Internet of Things Laboratory (IN2106, IN4224)

Prof. Dr. Michael Gerndt, Vladimir Podolskiy

 

Dates:Monday, 10:15 - 11.45, 01.06.020

Planning meeting:

2.02.18, 15:00, 01.06.011
First meeting:16.04.18
ECTS:10
Language:English
Type:Master lab course, 6P
Moodle course:click here
Registration:Registration is through the matching system

 

 

Registration

Lectures on Cloud Computing cover most of the necessary theoretical knowledge and practical aspects of Cloud Computing that is a base for the project. In case you haven’t learned Cloud Computing before, we cordially invite you to attend these lectures.

Registration for the IoT Lab is through the matching system. Please provide a statement (e.g. in form of CV) about your background in related topics to v.podolskiy@tum.deThe scoring in the matching system will be done based on this statement.

The topics of interest (= your experience) include but are not limited to:

  • cloud computing (basic knowledge and practical experience with at least one cloud services provider, cloud applications deployment and management)
  • scaling of cloud applications (using e.g. Docker and Kubernetes)
  • single-board computers installation and programming to receive the data from sensors (e.g. Odroid, RaspberryPi)
  • Apache Kafka, RabbitMQ, ElasticSearch
  • programming with Java OR JavaScript (+frameworks: Node.js, Express.js) OR Golang OR Python
  • writing shell scripts
  • basic data analysis

As teams are arranged of multiple students, it is not obligatory to have the experience in all of the mentioned areas.

Objectives

The major objective of the course is to adapt the existing IoT platform implemented previously to the industry's requirements, make it scalable, and implement industry-relevant applications that use the IoT platform as their backend.

You will learn the insides of the simple IoT platform and will help to extend it by implementing additional features, making it scalable using Kubernetes and adding the support for edge computing. You will also create a real-world application that uses the platform according to the industry's requirements. Our major partners in conducting this course are BMW and MakerSpace.

Prerequisites

It is necessary to have the advanced experience in programming (Java/JS/Go/Python/C++), the basic knowledge and experience in cloud computing (areas of interest: VMs management, Docker, Kubernetes) and the basic experience in single-boards computers programming/installation (particularly RaspberryPi, and Odroid). The knowledge of Apache Kafka, RabbitMQ, ElasticSearch, shell scripting is a plus, but could also be acquired in the scope of the practicum.

Ability to work in team is also needed for the successful completion of the course.

Description

Internet of Things (IoT) is a novel area that thrives on numerous different technologies and transforms businesses of such companies as BMW, Siemens, General Electrics, Huawei, and many others. The main idea of Internet of Things is that each object can collect the information about itself and the environment using sensors. Such data is stored and processed in the cloud in order to receive the analytics necessary to manage an enterprise.

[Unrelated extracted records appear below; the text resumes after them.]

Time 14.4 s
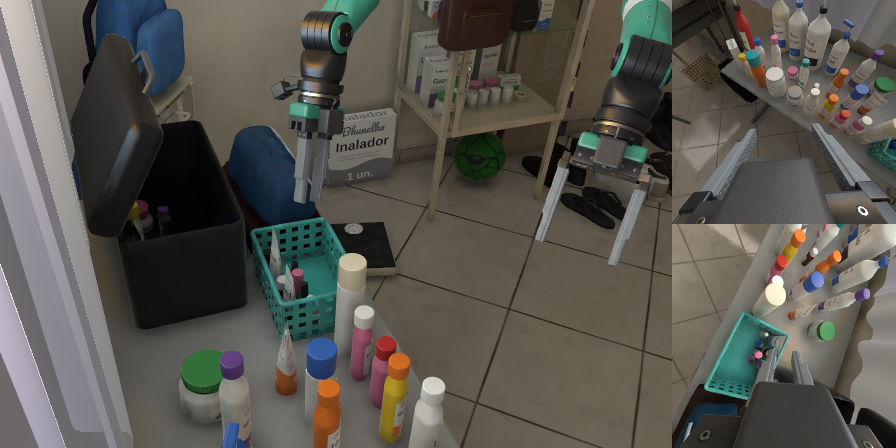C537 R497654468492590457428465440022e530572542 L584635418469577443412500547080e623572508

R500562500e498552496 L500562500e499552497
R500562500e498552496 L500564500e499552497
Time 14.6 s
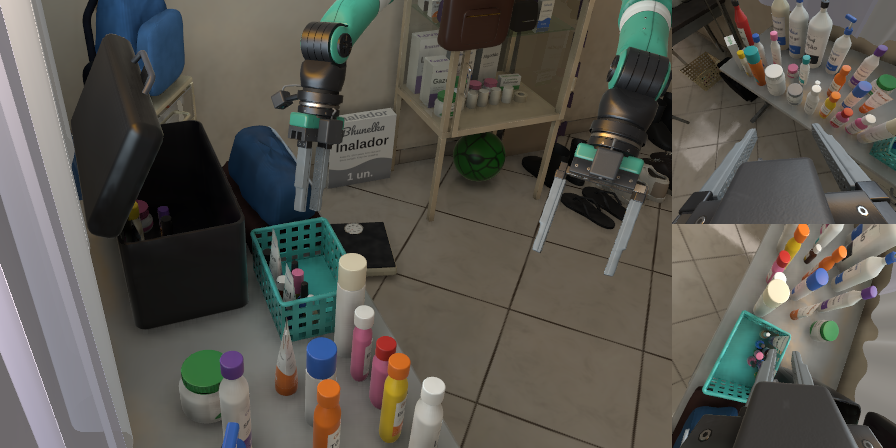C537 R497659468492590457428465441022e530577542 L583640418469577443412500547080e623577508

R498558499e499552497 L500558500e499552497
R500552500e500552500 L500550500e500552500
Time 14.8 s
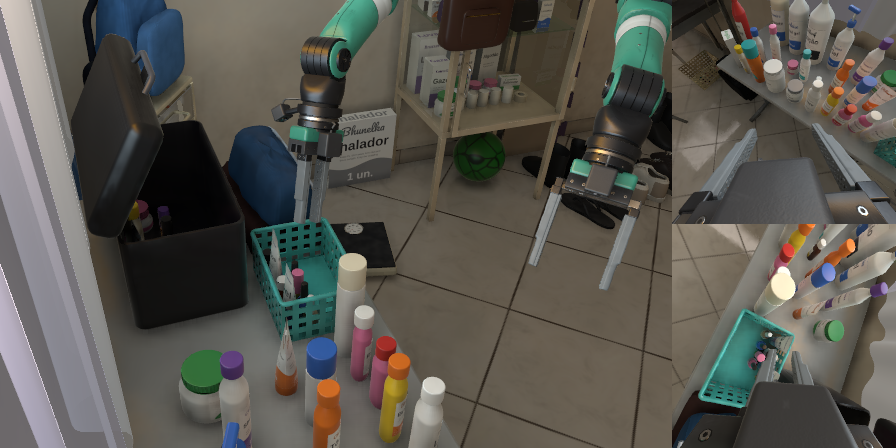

The central component of each IoT solution is a platform to store sensors data, to prepare it for the analytical processing and to provide it in a scalable and secure manner.

You will contribute to the modification of the IoT cloud-based platform in the scope of the course.

You will get practice in following topics:

  • Adding the scalability and load balancing to the cloud storage and execution platform for IoT (Kubernetes, Docker)
  • Developing the practical IoT applications for the industry
  • Understanding business requirements to cloud applications in IoT
  • Setting up IoT equipment (boards + sensors) on the example of Odroid XU-4 boards + Raspberry Pis
  • Developing on-board apps for sensors data processing and transfer to the cloud
  • Usage of cloud infrastructure and services of LRZ Cloud
  • Development, deployment and management of cloud applications
  • Data storing and streaming data processing solutions for clouds (Kafka, ElasticSearch, RabbitMQ)
  • Giving technical presentations about your work
  • Team work and work with other teams

Our partners will provide course participants with tasks for real IoT applications development.